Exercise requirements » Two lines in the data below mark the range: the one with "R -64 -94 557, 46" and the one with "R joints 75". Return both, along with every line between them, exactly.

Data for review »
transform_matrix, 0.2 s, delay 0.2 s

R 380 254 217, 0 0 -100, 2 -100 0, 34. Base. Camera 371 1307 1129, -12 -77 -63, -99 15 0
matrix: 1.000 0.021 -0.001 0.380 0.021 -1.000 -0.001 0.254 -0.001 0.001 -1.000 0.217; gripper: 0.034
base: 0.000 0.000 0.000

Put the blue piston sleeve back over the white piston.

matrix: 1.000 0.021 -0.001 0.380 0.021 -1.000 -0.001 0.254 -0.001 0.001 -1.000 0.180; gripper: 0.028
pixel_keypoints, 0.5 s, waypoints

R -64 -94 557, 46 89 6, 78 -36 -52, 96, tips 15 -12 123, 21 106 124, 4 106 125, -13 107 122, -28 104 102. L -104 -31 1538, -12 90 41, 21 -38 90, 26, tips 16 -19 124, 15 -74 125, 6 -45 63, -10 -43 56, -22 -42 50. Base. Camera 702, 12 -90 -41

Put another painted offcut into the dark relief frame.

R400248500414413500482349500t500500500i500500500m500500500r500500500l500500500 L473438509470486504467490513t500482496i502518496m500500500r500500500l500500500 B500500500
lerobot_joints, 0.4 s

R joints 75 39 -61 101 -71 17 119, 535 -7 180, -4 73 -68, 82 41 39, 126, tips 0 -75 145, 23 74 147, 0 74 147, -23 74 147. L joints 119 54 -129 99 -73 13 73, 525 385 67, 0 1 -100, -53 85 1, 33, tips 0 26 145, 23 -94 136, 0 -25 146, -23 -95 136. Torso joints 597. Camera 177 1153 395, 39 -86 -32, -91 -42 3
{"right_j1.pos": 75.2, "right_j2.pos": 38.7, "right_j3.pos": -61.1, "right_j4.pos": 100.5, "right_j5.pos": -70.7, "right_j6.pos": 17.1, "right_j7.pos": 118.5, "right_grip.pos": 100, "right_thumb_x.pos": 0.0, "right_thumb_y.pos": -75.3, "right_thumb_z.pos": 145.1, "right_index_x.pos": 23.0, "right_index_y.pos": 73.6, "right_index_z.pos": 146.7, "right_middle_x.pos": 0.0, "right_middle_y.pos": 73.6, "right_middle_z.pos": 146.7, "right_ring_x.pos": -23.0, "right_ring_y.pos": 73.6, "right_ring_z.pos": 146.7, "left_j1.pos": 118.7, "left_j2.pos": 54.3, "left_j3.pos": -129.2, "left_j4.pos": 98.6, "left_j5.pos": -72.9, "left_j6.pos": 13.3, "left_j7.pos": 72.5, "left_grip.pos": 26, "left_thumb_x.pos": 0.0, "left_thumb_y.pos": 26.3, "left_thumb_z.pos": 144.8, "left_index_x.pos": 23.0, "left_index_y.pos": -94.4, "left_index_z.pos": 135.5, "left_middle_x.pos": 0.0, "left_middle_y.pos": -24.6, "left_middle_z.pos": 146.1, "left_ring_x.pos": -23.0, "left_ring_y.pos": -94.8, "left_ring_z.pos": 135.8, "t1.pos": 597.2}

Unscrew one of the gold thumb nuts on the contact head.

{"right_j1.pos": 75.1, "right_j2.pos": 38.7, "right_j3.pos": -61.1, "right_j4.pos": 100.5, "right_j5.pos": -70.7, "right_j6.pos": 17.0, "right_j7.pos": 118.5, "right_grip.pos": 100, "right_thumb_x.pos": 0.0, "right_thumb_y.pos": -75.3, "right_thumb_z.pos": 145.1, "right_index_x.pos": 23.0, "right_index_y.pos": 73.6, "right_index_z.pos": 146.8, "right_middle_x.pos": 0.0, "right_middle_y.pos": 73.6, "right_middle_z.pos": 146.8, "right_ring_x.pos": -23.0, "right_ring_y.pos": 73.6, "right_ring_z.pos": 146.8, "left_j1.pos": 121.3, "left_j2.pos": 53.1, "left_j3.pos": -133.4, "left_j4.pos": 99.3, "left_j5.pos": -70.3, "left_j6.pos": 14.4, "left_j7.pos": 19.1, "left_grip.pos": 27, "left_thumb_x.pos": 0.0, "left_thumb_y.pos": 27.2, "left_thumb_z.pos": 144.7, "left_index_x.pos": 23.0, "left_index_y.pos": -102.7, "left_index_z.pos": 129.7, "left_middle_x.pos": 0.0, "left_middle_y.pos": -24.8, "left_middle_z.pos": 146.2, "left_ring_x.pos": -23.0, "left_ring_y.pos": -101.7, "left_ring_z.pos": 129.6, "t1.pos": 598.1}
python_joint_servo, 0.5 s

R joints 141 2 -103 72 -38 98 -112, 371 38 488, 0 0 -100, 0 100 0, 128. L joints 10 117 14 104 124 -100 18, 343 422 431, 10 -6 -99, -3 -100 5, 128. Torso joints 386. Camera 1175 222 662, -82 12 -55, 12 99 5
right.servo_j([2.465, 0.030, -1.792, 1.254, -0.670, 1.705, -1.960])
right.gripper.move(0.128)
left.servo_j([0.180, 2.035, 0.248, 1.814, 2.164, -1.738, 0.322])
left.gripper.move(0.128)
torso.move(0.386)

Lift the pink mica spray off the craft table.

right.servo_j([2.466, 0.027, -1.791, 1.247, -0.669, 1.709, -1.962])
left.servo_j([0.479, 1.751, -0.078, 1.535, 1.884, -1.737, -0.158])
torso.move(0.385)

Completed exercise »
R -64 -94 557, 46 89 6, 78 -36 -52, 96, tips 15 -12 123, 21 106 124, 4 106 125, -13 107 122, -28 104 102. L -104 -31 1538, -12 90 41, 21 -38 90, 26, tips 16 -19 124, 15 -74 125, 6 -45 63, -10 -43 56, -22 -42 50. Base. Camera 702, 12 -90 -41

Put another painted offcut into the dark relief frame.

R400248500414413500482349500t500500500i500500500m500500500r500500500l500500500 L473438509470486504467490513t500482496i502518496m500500500r500500500l500500500 B500500500
lerobot_joints, 0.4 s

R joints 75 39 -61 101 -71 17 119, 535 -7 180, -4 73 -68, 82 41 39, 126, tips 0 -75 145, 23 74 147, 0 74 147, -23 74 147. L joints 119 54 -129 99 -73 13 73, 525 385 67, 0 1 -100, -53 85 1, 33, tips 0 26 145, 23 -94 136, 0 -25 146, -23 -95 136. Torso joints 597. Camera 177 1153 395, 39 -86 -32, -91 -42 3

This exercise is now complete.